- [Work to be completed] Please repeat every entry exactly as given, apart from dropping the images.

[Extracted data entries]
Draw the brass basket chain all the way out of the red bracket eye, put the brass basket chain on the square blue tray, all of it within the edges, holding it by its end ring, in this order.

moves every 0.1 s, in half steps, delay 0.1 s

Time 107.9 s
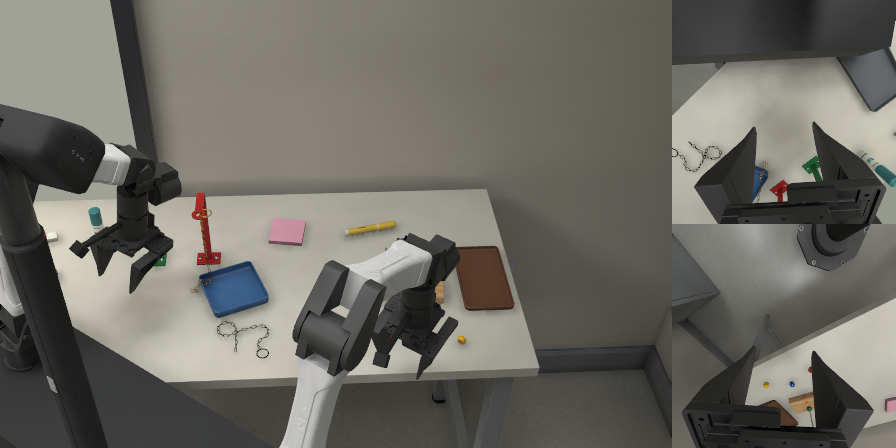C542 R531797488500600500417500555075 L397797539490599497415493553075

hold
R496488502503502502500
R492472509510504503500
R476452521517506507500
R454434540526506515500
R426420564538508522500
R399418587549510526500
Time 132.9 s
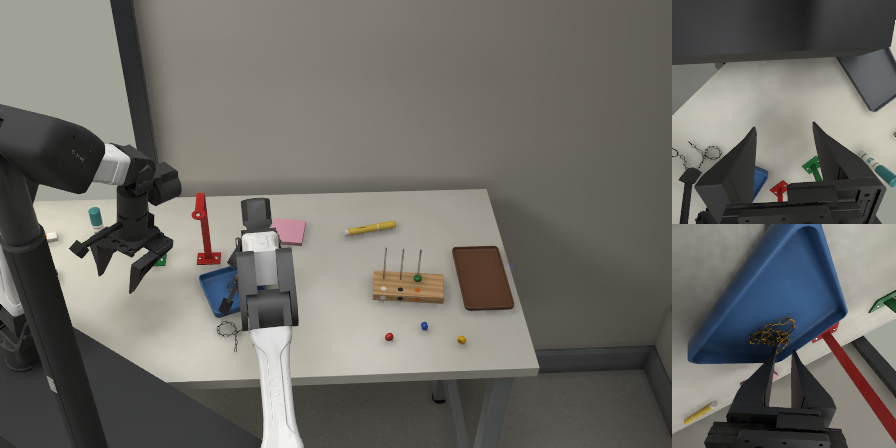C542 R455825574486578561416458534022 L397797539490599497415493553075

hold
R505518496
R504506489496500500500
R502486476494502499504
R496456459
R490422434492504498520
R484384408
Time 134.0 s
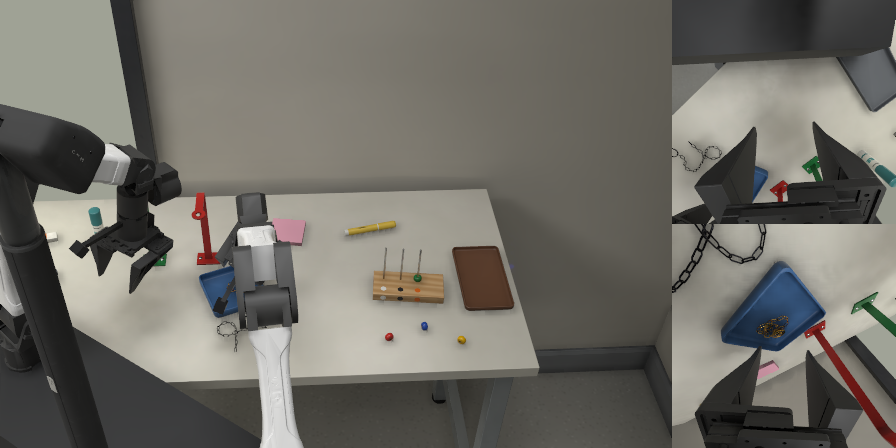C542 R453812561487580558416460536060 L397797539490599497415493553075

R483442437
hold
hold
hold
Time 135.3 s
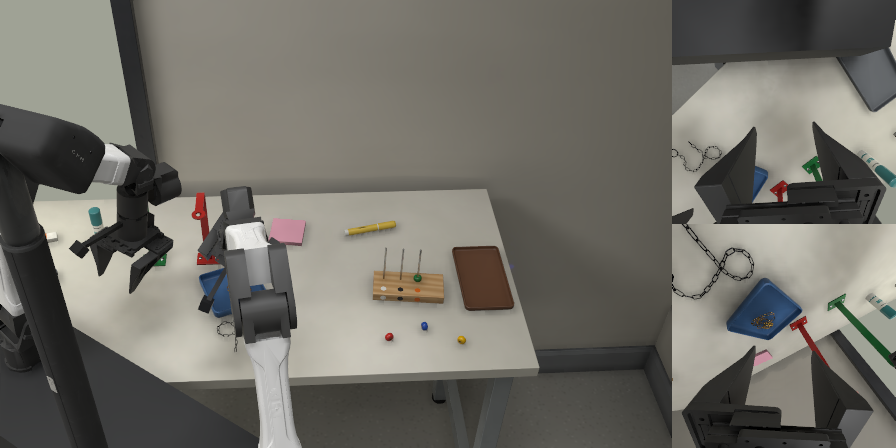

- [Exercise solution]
Draw the brass basket chain all the way out of the red bracket eye, put the brass basket chain on the square blue tray, all of it within the edges, holding it by its end ring, in this order.

moves every 0.1 s, in half steps, delay 0.1 s

Time 107.9 s
C542 R531797488500600500417500555075 L397797539490599497415493553075

hold
R496488502503502502500
R492472509510504503500
R476452521517506507500
R454434540526506515500
R426420564538508522500
R399418587549510526500
Time 132.9 s
C542 R455825574486578561416458534022 L397797539490599497415493553075

hold
R505518496
R504506489496500500500
R502486476494502499504
R496456459
R490422434492504498520
R484384408
Time 134.0 s
C542 R453812561487580558416460536060 L397797539490599497415493553075

R483442437
hold
hold
hold
Time 135.3 s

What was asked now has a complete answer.